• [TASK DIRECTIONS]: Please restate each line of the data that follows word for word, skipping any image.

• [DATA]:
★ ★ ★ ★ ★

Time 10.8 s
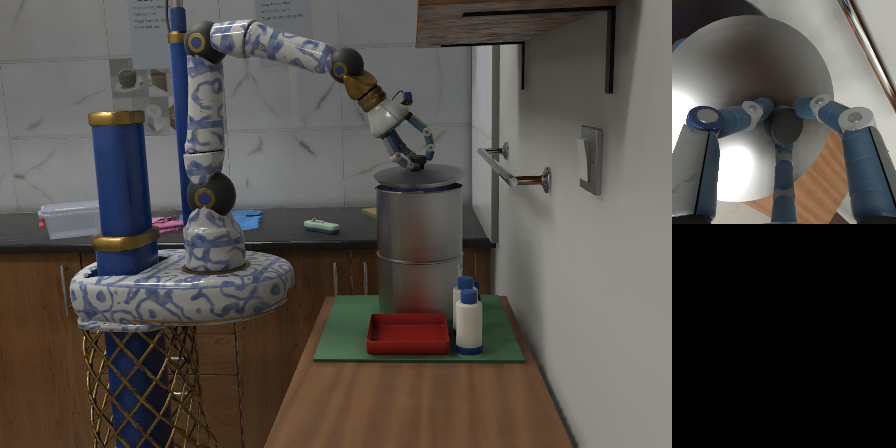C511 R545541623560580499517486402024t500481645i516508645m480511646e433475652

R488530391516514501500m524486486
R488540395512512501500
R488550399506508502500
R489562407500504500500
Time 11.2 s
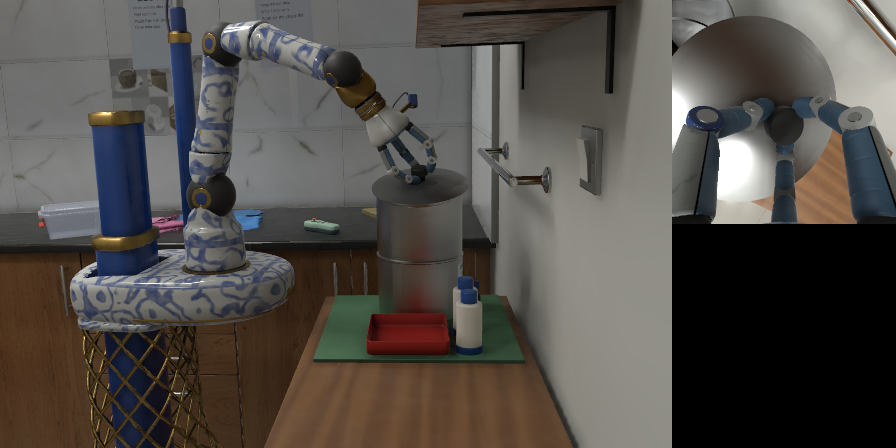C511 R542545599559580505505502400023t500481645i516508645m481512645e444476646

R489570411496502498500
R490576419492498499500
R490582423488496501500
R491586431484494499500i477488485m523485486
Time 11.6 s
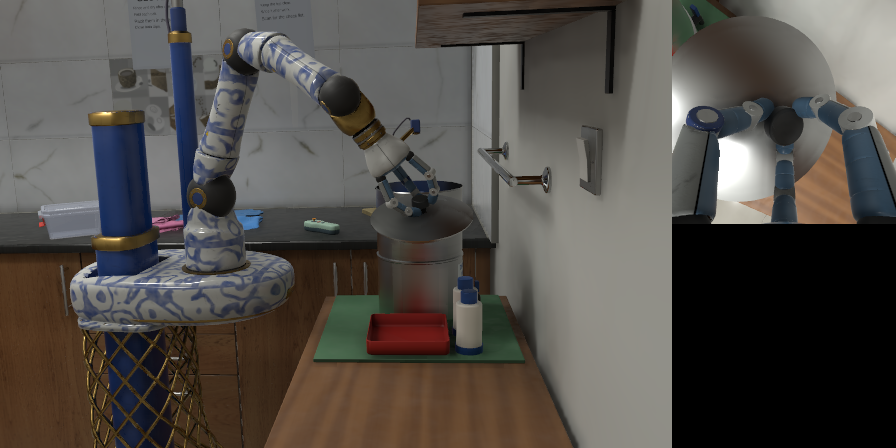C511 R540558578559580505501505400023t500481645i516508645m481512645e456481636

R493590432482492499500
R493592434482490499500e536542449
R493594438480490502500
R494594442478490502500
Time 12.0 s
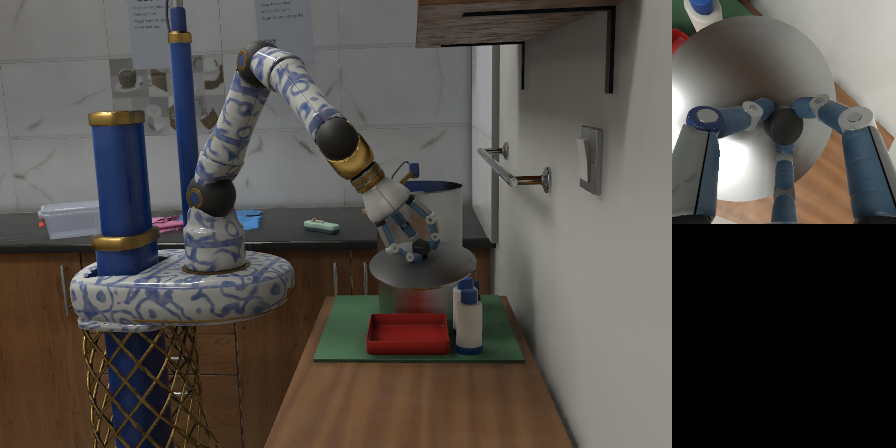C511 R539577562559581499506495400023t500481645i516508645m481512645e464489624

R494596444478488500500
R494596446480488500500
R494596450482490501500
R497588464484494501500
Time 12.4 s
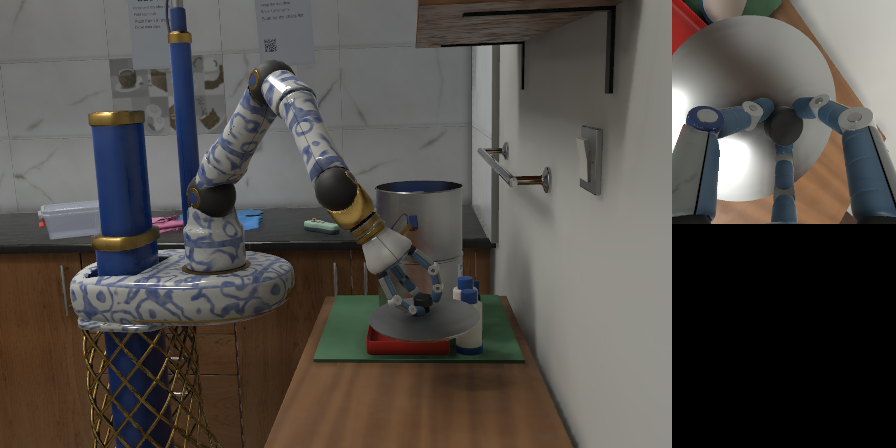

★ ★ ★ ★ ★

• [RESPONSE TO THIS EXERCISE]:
Time 10.8 s
C511 R545541623560580499517486402024t500481645i516508645m480511646e433475652

R488530391516514501500m524486486
R488540395512512501500
R488550399506508502500
R489562407500504500500
Time 11.2 s
C511 R542545599559580505505502400023t500481645i516508645m481512645e444476646

R489570411496502498500
R490576419492498499500
R490582423488496501500
R491586431484494499500i477488485m523485486
Time 11.6 s
C511 R540558578559580505501505400023t500481645i516508645m481512645e456481636

R493590432482492499500
R493592434482490499500e536542449
R493594438480490502500
R494594442478490502500
Time 12.0 s
C511 R539577562559581499506495400023t500481645i516508645m481512645e464489624

R494596444478488500500
R494596446480488500500
R494596450482490501500
R497588464484494501500
Time 12.4 s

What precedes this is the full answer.